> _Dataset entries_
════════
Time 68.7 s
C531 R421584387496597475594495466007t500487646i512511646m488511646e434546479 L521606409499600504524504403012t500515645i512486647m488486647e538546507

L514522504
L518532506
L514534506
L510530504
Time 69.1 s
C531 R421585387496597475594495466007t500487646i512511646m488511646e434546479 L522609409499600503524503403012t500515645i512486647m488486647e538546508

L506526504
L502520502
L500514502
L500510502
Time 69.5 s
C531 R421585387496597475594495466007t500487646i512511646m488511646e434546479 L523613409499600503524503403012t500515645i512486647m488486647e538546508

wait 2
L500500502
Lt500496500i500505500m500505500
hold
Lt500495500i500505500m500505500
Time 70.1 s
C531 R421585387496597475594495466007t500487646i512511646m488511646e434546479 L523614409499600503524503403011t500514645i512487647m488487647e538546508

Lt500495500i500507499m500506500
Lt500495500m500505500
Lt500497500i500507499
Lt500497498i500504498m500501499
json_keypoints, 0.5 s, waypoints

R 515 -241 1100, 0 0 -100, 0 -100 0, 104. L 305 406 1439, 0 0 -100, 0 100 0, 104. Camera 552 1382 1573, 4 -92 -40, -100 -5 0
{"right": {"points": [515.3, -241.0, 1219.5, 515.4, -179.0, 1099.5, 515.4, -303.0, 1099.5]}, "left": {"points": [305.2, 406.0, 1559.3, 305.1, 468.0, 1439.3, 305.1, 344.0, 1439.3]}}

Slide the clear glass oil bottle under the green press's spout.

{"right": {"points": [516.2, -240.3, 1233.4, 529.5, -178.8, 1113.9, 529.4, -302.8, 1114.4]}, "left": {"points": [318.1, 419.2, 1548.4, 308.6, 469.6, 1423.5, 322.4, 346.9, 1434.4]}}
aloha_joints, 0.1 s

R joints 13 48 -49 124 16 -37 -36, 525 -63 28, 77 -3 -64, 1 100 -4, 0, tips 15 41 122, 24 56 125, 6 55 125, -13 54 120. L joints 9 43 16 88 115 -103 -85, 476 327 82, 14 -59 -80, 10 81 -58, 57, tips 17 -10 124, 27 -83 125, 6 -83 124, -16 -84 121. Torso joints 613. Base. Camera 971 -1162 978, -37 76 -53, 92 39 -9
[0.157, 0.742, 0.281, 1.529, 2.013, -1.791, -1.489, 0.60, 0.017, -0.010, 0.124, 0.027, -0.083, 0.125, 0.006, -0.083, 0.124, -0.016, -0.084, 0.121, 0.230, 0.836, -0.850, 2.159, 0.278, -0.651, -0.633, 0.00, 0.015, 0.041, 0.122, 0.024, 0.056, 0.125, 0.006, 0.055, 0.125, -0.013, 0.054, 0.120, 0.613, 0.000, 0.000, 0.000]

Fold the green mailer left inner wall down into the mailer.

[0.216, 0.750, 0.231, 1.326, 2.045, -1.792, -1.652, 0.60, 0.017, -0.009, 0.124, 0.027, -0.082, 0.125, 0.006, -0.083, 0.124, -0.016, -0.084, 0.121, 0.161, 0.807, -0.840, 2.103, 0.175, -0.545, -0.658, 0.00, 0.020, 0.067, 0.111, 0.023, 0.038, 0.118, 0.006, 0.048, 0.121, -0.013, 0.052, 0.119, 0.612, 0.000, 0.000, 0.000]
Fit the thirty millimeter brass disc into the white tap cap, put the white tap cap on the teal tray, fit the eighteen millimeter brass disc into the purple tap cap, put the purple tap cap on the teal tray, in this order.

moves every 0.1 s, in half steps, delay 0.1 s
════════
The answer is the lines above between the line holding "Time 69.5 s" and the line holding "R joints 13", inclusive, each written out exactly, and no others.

Time 69.5 s
C531 R421585387496597475594495466007t500487646i512511646m488511646e434546479 L523613409499600503524503403012t500515645i512486647m488486647e538546508

wait 2
L500500502
Lt500496500i500505500m500505500
hold
Lt500495500i500505500m500505500
Time 70.1 s
C531 R421585387496597475594495466007t500487646i512511646m488511646e434546479 L523614409499600503524503403011t500514645i512487647m488487647e538546508

Lt500495500i500507499m500506500
Lt500495500m500505500
Lt500497500i500507499
Lt500497498i500504498m500501499
json_keypoints, 0.5 s, waypoints

R 515 -241 1100, 0 0 -100, 0 -100 0, 104. L 305 406 1439, 0 0 -100, 0 100 0, 104. Camera 552 1382 1573, 4 -92 -40, -100 -5 0
{"right": {"points": [515.3, -241.0, 1219.5, 515.4, -179.0, 1099.5, 515.4, -303.0, 1099.5]}, "left": {"points": [305.2, 406.0, 1559.3, 305.1, 468.0, 1439.3, 305.1, 344.0, 1439.3]}}

Slide the clear glass oil bottle under the green press's spout.

{"right": {"points": [516.2, -240.3, 1233.4, 529.5, -178.8, 1113.9, 529.4, -302.8, 1114.4]}, "left": {"points": [318.1, 419.2, 1548.4, 308.6, 469.6, 1423.5, 322.4, 346.9, 1434.4]}}
aloha_joints, 0.1 s

R joints 13 48 -49 124 16 -37 -36, 525 -63 28, 77 -3 -64, 1 100 -4, 0, tips 15 41 122, 24 56 125, 6 55 125, -13 54 120. L joints 9 43 16 88 115 -103 -85, 476 327 82, 14 -59 -80, 10 81 -58, 57, tips 17 -10 124, 27 -83 125, 6 -83 124, -16 -84 121. Torso joints 613. Base. Camera 971 -1162 978, -37 76 -53, 92 39 -9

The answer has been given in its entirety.